El sol quemaba. Los cuerpos se derretían. El estar a remojo todo el día en la piscina o en la playa era la única solución para no morir de calor. La vida avanzaba con dificultad. Cualquier gesto, cualquier movimiento era agotador.

Sonó el teléfono y Caperucita (así la llamaban todos por su afán en llevar gorras deportivas) descolgó. Era otra vez la pesada de su abuela. Siempre le faltaba algo y a Caperucita le tocaba desplazarse para llevarle el pan, el agua o la leche a la otra punta de Campello. Lo hacía con desgana y por obligación. Si no hacía estos recaditos sus padres la castigaban. No podía ver la tele ni jugar con la Play-Station.

La abuela era muy rica pero le encantaba comprar todas las nuevas ofertas del supermercado. Si el arroz bajaba tres pesetas, ella compraba varios kilos. Ese día el supermercado ofrecía la miel y las galletas a unos precios bajísimos, pero como hacía tanto calor en la calle y el aire acondicionado funcionaba de maravilla en su chalet, la abuelita no tenía ganas de salir. Le dijo a su nieta que le trajera cuatro kilos de galletas y quince tarros de miel.

Caperucita estaba muy disgustada. Como sus padres trabajaban, no tenía ningún modo de locomoción para transportar tantas compras. A lo mejor alguna vecina podría acercarla a casa de la abuelita. Pero en el supermercado no vio a ninguna conocida que pudiese ayudarle.

Estuvo un buen rato pensando como podría hacer para llevar tanto peso cuando de repente apareció Miguel, el chico más guapo de su urbanización. Todas se morían de envidia por subirse en su coche y dar una vuelta. Y todas tenían prohibido por sus padres mantener cualquier tipo de relación con él. Los padres chismorreaban que algo sucio llevaba entre manos ese chico, mejor dicho ese hombre, para llevar un tren de vida tan elevado y estar en el paro. Entraba y salía mucha gente de su bungalow, tanto de día como de noche.

El deslumbrante Miguel se acercó y le preguntó dónde iba con su carrito de la compra. Caperucita no supo que contestarle. Se quedó atontada mirando sus ojos, sus dientes, su pelo, sus manos... Miguel podría ser el hombre de su vida si sus padres no fuesen tan quisquillosos a la hora de juzgar las relaciones de Caperucita.

Miguel propuso a la jovencita llevar la compra donde ella quisiera. Podría decirle a la abuela que era el repartidor de la tienda y nadie se enteraría del favor que él le hacía. A cambio, le propuso llevarla al cine un poco más tarde, sin que sus padres ni el vecindario lo supiesen. Caperucita dio a Miguel la dirección de la abuela y se fue corriendo a darse un chapuzón en la piscina de la urbanización...
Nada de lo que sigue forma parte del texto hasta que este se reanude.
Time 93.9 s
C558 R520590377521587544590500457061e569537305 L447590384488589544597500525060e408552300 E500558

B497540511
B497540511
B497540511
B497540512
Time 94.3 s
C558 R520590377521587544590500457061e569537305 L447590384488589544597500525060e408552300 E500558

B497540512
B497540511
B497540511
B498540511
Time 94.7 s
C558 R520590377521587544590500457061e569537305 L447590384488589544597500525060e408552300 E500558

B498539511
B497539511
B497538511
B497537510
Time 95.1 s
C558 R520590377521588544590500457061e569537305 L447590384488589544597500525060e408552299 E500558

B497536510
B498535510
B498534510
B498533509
Cuando Miguel llegó al chalet de la abuela, abrió la puerta principal con su pase. Sigilosamente se fue hasta el salón, sacó el spray que tenía en el bolsillo lo dirigió hacia la abuela y la dejó dormida. Entró la compra en el zaguán y se fue directo a la habitación de la vieja donde seguramente guardaba el dinero y las joyas. El dinero fue muy fácil de encontrar: estaba escondido debajo de un pila de sábanas. Medio millón de pesetas, no estaba mal. Para las joyas lo tuvo más complicadito. No había ningún joyero a la vista. ¿Dónde guardaría esta mujer sus tesoros? Estuvo buscando durante más de media hora y no encontró nada. Volvió a echar un poco más de spray a la abuelita cuando se le ocurrió dar una mirada en la cocina. Registró la nevera, el horno, el lavavajillas, y por fin echó un vistazo al armario del cubo de la basura. Ahí estaba el joyero, envuelto en un vulgar trozo de papel albal, arrinconado detrás de la lejía y del amoníaco.
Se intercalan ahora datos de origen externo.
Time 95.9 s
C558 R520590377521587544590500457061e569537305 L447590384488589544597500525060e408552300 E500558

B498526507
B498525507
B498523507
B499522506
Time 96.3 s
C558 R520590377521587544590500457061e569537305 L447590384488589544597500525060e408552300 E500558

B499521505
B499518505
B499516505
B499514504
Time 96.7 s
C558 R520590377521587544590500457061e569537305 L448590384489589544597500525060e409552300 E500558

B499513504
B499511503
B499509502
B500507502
Otro soplo de spray a la abuelita. Cerró la puerta y se fue directo a la urbanización. Cuando bajó del coche vio a Caperucita regresar de la piscina y le comentó que tendría que ir a casa de la abuela y guardarle las compras para que nadie pudiera sospechar lo que fuese.

Caperucita cogió su moto y en diez minutos estuvo en casa de la anciana. Abrió la puerta, guardó la compra. Cuando entró en el salón vio que la viejecita estaba durmiendo con el televisor encendido. Le dejó una nota encima de la mesa del salón explicándole que no se había atrevido a despertarla y que las galletas y la miel ya estaban guardadas en la despensa.

Volvió a casa antes de que regresaran sus padres. Se tumbó en el sofá, agarró el mando a distancia del televisor y estuvo haciendo zapping durante una hora. Luego se puso una minifalda. Se pintó, se perfumó. Cuando llegaron sus padres les dijo que se marchaba a casa de Ana para ver un vídeo. Salió de la urbanización tranquilamente y anduvo hasta el final de la calle dónde le esperaba el bello Miguel, en un coche distinto al que llevaba siempre para no llamar la atención.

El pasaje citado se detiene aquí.